Go. You needn't buy a
ticket. (The event is all but sold out anyway.) Tens of thousands
of fans will be coming to the U.S. just to mill about, to
hole up in a bar, to sample the atmosphere. Find 'em. Chat
'em up. Tell 'em how Pippen is good-for-nothing and Bonilla
is humorously
overpaid, and they'll tell you about some blight-on-the-pitch
lad with a lousy work rate who isn't worth his kit in
transfer fees and should have never been capped. You may
not entirely understand one another, but you'll each be
airing a universal
gripe.
Let's not kid ourselves: The World Cup is here simply
because FIFA believes the time has come to crack the
world's richest consumer market. But whether we're
witnessing a birth or a burial shouldn't be the focus of
the next four weeks. To dwell on that
now would be a little like getting tickets to a Royal
Shakespeare Company production of Romeo and Juliet and
spending the whole evening wondering if Kevin is going to
make it with Winnie on The Wonder
Years.
When we go abroad, then we can turn into misanthropes.
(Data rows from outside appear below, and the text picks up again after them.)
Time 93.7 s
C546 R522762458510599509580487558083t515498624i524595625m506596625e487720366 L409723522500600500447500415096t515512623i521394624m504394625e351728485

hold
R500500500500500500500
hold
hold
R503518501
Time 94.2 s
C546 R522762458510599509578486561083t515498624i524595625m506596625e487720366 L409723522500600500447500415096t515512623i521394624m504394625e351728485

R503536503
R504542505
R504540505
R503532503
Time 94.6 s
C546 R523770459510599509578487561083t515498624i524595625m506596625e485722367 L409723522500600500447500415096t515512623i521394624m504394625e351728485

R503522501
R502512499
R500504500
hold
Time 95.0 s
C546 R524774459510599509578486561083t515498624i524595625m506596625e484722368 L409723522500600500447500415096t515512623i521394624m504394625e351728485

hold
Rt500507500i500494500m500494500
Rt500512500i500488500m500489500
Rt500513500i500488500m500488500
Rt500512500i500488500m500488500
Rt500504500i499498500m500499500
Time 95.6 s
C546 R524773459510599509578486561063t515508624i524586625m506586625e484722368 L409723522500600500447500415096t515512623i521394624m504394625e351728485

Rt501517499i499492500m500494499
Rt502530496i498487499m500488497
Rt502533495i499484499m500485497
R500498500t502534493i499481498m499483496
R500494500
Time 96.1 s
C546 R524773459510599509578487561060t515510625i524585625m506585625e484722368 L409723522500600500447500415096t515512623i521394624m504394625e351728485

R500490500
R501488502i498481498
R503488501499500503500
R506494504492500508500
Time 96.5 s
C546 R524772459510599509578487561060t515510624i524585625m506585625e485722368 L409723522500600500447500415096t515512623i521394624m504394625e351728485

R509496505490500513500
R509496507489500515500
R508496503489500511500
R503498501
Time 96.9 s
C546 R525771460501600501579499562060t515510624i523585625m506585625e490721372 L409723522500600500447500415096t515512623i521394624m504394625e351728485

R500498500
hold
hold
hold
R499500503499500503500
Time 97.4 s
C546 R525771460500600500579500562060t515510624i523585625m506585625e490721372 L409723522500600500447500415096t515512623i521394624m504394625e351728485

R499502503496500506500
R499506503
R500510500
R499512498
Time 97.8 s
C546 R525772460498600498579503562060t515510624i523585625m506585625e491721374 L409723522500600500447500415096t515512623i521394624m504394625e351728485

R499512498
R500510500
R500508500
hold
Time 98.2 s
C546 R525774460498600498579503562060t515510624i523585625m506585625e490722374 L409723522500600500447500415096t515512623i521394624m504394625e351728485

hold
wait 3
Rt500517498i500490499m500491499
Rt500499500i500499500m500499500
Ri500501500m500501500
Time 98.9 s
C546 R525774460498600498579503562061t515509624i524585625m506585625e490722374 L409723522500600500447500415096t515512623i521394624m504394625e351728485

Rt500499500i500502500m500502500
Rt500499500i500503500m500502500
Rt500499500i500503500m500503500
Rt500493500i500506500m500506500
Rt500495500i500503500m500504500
We
can be offended at the naked lady in the pharmacy window
and kvetch that the newspapers don't carry the complete
major league box scores. But we aren't hitting the road
this month. We're the
world's host, and our visitors come bearing a cherished gift.
This World Cup thing, it matters to them. As we watch them
demonstrate how much, a surprising thing may happen: It may
end up mattering to
us.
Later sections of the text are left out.